大学

通いたいと思っているコースが来週から始まってしまうので、ダウンタウンにある大学にもう一度足を運び、通常料金で登録することができないかダメもとで聞いてみる。そしたらすんなり認められてしまった。やたら高い料金を払うようなことを言った前回の受付係は勘違いしてたのだろうか。どうも学生ビザだと外国人料金を払わないといけないのだけど、就労ビザでは普通料金でいいらしい。理由は不明。後になって追加料金を請求されないか不安ではあるが、とりあえずこれで「低予算映画の撮り方」と「カートゥーンの描き方」のコースに通えるようになった。後者は余興で。「脚本の書き方」のコースを一番とりたかったのだけど、定員になってしまったらしい。それぞれ1回3時間のクラスに毎週、3ヵ月通うことになる。

V FOR VENDETTA

アラン・ムーアの大傑作コミック「V FOR VENDETTA」にナタリー・ポートマンの出演が決定したとか。ポスターらしきものも出来ているのを見ると、ずいぶん製作は進んでいるということか。

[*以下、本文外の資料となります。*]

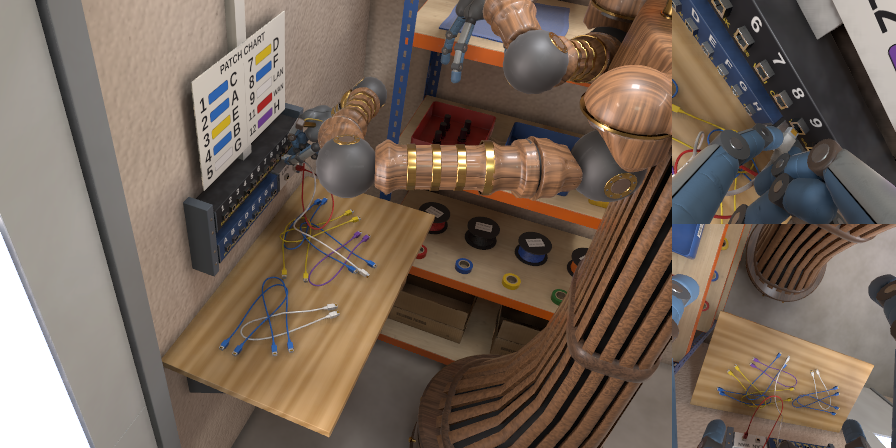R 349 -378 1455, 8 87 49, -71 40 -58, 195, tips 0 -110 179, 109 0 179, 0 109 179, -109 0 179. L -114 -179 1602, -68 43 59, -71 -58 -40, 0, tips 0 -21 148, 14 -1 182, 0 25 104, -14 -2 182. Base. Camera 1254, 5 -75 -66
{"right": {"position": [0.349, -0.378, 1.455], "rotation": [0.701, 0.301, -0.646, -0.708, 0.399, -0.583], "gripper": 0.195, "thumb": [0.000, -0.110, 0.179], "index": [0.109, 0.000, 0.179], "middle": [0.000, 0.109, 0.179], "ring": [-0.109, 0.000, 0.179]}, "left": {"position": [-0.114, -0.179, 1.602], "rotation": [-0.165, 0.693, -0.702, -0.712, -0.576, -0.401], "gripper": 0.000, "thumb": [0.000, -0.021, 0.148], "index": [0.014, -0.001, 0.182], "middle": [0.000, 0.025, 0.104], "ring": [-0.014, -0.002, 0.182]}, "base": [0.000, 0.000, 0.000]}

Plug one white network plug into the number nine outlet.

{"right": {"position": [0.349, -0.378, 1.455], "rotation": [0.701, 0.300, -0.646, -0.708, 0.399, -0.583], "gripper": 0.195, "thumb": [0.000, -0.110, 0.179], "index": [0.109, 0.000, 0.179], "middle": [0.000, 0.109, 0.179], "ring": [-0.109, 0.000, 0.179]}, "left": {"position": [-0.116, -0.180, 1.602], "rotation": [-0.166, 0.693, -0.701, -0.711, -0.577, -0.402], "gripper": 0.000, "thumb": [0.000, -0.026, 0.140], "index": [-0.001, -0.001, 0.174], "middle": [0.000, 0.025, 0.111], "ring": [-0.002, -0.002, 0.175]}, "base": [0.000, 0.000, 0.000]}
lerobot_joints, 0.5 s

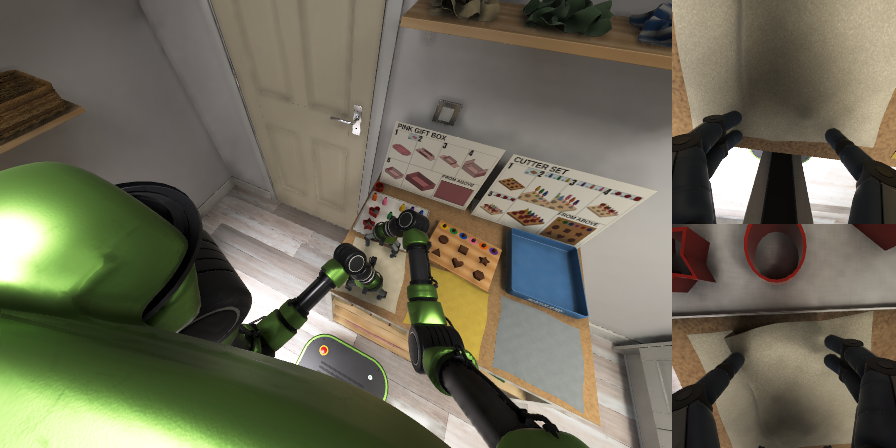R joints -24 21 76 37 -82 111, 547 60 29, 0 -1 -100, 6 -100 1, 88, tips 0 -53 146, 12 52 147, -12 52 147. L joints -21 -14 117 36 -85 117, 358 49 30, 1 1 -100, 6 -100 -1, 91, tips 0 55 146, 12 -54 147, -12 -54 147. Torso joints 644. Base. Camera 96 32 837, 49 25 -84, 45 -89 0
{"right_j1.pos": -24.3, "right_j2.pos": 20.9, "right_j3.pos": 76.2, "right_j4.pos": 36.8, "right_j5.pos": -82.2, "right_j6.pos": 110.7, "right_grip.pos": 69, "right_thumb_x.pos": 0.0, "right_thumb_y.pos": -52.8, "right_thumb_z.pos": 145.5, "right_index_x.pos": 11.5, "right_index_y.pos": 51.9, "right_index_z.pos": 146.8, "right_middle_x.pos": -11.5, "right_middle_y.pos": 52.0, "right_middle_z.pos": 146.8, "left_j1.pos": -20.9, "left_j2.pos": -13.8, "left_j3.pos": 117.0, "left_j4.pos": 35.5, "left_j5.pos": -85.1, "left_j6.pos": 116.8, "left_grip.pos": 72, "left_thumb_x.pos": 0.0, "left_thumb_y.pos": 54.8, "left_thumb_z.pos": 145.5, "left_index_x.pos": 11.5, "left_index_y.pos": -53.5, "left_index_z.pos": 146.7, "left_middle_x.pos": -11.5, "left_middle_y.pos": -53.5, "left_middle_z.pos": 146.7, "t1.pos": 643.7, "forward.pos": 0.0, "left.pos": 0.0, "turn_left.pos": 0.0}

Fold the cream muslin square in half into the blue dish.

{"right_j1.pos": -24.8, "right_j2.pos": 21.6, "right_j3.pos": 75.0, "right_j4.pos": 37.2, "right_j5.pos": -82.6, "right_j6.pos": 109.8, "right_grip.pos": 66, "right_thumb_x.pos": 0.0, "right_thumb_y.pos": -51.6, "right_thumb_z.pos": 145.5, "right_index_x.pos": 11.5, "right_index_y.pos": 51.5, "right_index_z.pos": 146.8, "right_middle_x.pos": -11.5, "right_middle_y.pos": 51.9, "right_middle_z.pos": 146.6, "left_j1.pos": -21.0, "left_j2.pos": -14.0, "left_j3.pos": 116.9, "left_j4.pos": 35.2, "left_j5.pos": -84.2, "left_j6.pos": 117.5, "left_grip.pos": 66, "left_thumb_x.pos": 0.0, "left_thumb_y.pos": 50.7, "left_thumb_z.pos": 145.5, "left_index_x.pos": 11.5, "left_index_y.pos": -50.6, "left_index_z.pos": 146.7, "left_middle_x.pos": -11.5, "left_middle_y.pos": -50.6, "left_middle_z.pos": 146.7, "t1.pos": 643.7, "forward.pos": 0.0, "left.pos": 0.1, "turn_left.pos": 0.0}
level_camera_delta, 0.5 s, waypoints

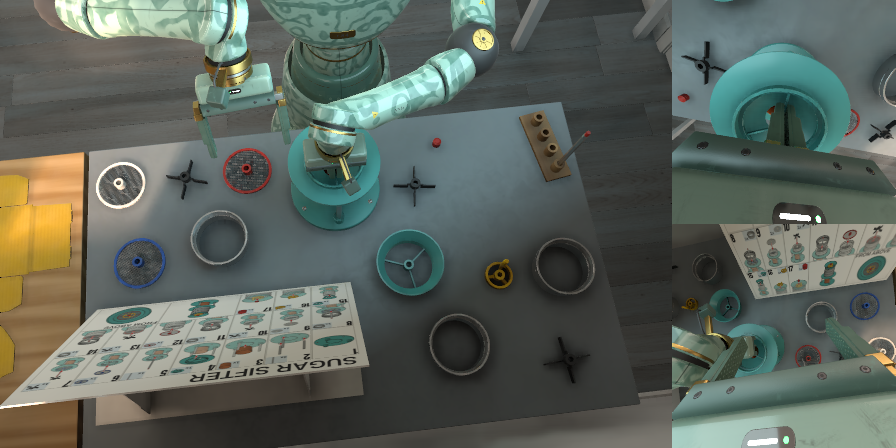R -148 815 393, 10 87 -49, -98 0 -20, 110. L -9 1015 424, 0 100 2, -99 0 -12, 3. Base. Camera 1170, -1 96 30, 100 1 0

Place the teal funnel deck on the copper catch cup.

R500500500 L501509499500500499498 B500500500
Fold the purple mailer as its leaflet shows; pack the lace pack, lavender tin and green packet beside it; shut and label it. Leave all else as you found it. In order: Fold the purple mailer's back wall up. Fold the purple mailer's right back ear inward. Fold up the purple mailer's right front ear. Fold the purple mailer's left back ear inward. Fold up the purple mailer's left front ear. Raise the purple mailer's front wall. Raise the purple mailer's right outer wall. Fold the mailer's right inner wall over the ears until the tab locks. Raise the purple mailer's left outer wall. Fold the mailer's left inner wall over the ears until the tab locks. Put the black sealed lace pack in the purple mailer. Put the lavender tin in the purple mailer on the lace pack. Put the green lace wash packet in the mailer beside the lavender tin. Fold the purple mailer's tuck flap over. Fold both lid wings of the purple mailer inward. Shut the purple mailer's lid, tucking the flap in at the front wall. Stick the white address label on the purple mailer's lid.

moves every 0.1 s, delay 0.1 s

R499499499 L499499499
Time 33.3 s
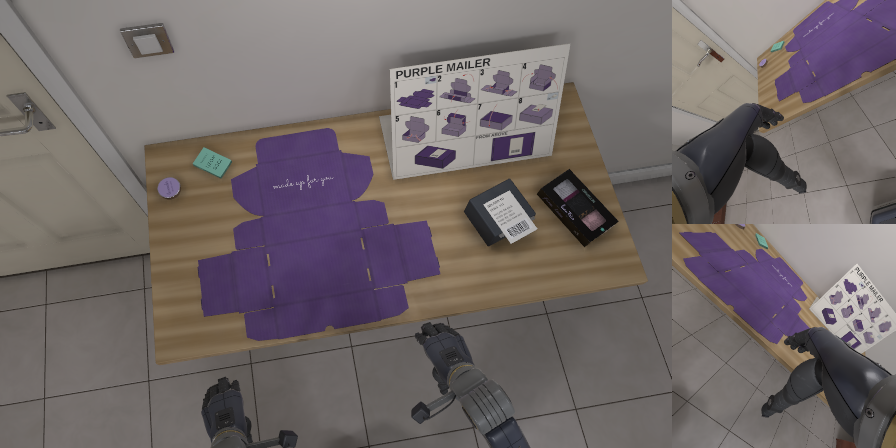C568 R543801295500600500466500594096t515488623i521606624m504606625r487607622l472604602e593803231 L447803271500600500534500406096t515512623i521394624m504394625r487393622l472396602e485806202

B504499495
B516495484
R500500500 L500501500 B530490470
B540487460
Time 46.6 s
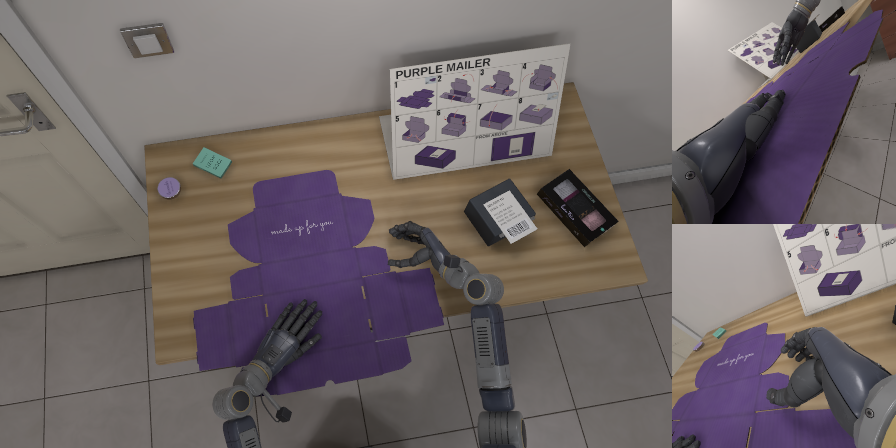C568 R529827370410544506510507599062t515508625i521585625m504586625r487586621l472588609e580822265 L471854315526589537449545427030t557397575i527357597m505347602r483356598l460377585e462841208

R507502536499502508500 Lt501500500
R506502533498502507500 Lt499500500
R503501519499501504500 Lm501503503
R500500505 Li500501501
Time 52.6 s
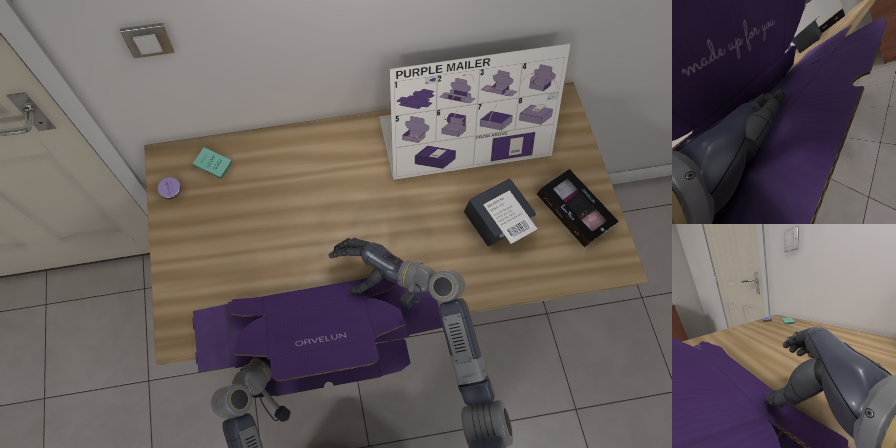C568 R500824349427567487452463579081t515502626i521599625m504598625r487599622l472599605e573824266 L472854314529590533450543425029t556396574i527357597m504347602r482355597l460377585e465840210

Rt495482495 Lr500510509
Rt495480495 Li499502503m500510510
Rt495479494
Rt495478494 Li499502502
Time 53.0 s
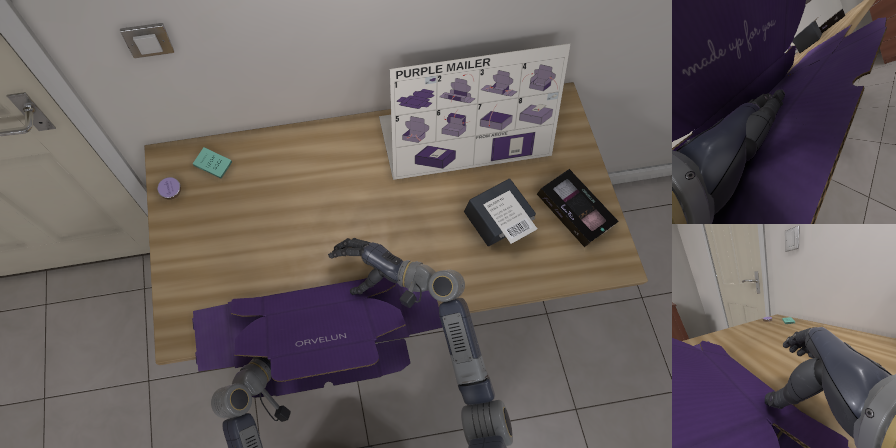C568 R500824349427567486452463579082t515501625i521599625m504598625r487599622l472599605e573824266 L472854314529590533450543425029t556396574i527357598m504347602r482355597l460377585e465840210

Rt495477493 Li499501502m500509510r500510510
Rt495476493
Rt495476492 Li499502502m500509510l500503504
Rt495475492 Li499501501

監督は新人ということでよく知らないが、製作はワショウスキー兄弟。「マトリックス」以前から映画化を計画しているという話を聞いていたので意外ではないけど、「コミックでしか表現できないストーリーテリング」を信条とするアラン・ムーアの作品が、こうも次々と映画化されるというのはちょっと皮肉めいている。
でも全体主義政府に対抗するテロリストが主人公である「V」は、現在のアメリカの政治状況下できちんと映画化できるのだろうか。「リーグ・オブ・レジェンド」も「フロム・ヘル」も原作とは全く異なった映画になってたからなあ(それなりに面白かったけど)。

ウィル・アイズナー死去

朝っぱらからウィル・アイズナーが他界したことを知り陰鬱な気分になる。

日本ではあまり知られていない名前だが、1930年代にデビューして以来、アメリカのコミックス文化の最前線にて活躍を続けてきた人で、アメコミの神様のような人であった。コミックス(彼の好んだ言い方は「シーケンシャル・アート」つまり「連続したアート」であった)の黎明期から既にその表現方法の可能性に注目し、スーパーヒーローものの枠にとらわれずに貧困や戦争、宗教といった一般的なテーマを扱った彼の革命的なストーリテリングの技法、特に登場人物の実に豊かな感情表現方法は80歳を越えても一切衰えることを知らなかった。最近受けた心臓手術が成功し、回復も順調だという話を聞いていただけに、その死が非常に惜しまれる。合掌。

映画業界事情

カナダの放送局CBCの報じるところによると、2004年にカナダでの映画撮影が大幅に減ったのを受けて、ケベックやオンタリオでは映画製作に対する免税率を上げてハリウッドからの仕事の誘致を狙うそうな。2005年は去年よりマシな年になるだろうとのコメントが載っているけど、そううまくいくものだろうか。

これと前後して、ニューヨークも映画製作に対する免税を行うというニュースが流れていた。国外への仕事の流出についてハリウッドはえらく過敏になっているから、もし免税後の製作費が同じくらいであればカナダはアメリカに比べて圧倒的に不利な立場にあるわけで、2005年もカナダの映画業界は苦しい状況に置かれるんじゃないだろうか。

こうした話を聞いていると、日本への映画撮影の誘致はまず不可能だということがよく分かってくる。物価は高いし、スタッフは英語を話さないし、撮影許可を得るにもお役所の面倒な手続きを通さないといけないし。「ラスト・サムライ」がニュージーランドで撮影されたのがいい例だろう。

ちなみにトロントではデビッド・クローネンバーグの次回作「A History Of Violence」の撮影が既に終了していたらしい。原作のコミックがかなり暴力的な作品で、それをクローネンバーグがどう映画化するのかに興味があったのだけど、撮影現場を見ることはもう無理になってしまったのか。